Aku langsung melenggang pergi meninggalkan nya. Aku sudah tak peduli lagi pada Raka yang terus memanggilku. Aku melajukan mobilku dengan kecepatan sedang.
◆◆◆
Entah bagaimana sulit kujelaskan sebuah motor jatuh dan pengemudi nya terpental membuat aku bergidik ngeri. Awalnya motor itu menyelip mobilku. Lalu truk dari arah kanan datang dengan tiba-tiba dan tabrakan tak bisa dihindari. Aku menghentikan mobil ku dan segera menolong pengemudi sepeda motor itu. Untung saja supir truk itu juga turun dan membantu ku. Ya walupun aku bukan termasuk dari insiden kecelakaan itu. Namun, hati ku tergerak untuk membantunya. Aku membuka helmnya. Kulihat dia masih sadar. Namun, setelah dia bergumam sesuatu seperti menyebutkan nama.
"Lily" Itu yang kudengar, pria itu langsung pingsan.

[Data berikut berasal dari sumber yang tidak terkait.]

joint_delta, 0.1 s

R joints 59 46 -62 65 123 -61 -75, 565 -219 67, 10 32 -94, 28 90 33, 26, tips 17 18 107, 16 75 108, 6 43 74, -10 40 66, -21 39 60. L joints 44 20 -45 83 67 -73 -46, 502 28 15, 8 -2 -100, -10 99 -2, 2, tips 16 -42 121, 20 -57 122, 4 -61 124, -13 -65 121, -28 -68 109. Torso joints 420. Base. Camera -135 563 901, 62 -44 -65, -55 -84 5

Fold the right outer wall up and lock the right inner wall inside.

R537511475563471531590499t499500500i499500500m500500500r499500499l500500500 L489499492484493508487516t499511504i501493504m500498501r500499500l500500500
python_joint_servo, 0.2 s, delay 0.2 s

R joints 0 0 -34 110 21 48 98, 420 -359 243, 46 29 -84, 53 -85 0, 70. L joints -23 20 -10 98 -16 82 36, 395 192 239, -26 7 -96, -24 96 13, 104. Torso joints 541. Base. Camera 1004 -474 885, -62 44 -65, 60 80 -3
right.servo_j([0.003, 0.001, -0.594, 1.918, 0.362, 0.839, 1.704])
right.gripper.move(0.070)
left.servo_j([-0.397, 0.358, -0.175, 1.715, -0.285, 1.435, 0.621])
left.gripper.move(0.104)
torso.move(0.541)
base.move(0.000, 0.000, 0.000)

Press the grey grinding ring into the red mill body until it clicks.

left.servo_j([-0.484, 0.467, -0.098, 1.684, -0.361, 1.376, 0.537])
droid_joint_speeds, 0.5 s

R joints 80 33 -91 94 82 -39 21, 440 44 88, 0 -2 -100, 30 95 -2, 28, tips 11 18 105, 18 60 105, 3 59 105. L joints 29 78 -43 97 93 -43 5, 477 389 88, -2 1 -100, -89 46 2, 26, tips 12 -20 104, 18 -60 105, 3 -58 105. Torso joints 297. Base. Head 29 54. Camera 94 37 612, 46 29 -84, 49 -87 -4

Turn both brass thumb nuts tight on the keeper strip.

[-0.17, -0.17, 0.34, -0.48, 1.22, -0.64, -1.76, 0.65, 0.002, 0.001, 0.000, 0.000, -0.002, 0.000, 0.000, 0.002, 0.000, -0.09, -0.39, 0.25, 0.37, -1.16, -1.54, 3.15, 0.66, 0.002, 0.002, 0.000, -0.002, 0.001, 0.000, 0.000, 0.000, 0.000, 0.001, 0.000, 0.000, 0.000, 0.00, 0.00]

"Kedalam mobil saya saja pa, bapak tenang saja." Kataku pada Supir truk itu yang terlihat tegang. Dibantu dengan beberapa warga yang melihat. Kulajukan mobilku menuju rumah sakit.Sesampainya dirumah sakit. Pria itu dibawa langsung ke UGD. Aku menunggu diluar ruangan. Rasanya aku tak tenang melihat keadaan pria itu. Kepalanya berlumuran darah. Aku terus berdoa dalam hatiku. Semoga tak terjadi apa-apa pada pria itu.
Aku menunggu lebih dari 1 jam rasanya. Kulirik jam tanganku. Tepat pukul 2 siang.
"Mbak ini kekasihnya, istrinya, atau adiknya?" Aku refleks menoleh ke asal suara. Dokter ternyata. Aku bangkit dari dudukku.
"Oh saya, saya yang membawa pria itu kesini.." Jawabku.
"Kita akan melakukan Ct-scan pada pasien," Kata Dokter itu. "Ya..ya.. lakukan saja dokter. Lakukan yang terbaik.." Kataku dengan cepat. "Maaf dokter, saya menemukan handphone di jaket nya yang terus berdering." Kata suster yang baru saja keluar dari ruang UGD. Lalu dokter itu menyodorkan handphone nya padaku. Dokter itu melenggang pergi disusul dengan dibawa nya pria itu ke dalam ruangan Ct-scan. Aku duduk dan mulai membuka handphone pria itu. Syukurlah handphone pria itu tidak di password. Kulihat 5 panggilan tak terjawab dari nomor yang tidak dikenal.Sial.
Umpatku dalam hati. Handphone nya mati. Aku harus menghubungi siapa kalau sudah begini. Aku mengambil handphone di saku celanaku. Kucari nama Sarah dikontakku. Kutekan tombol hijau dan mendekatkan handphone ketelingaku.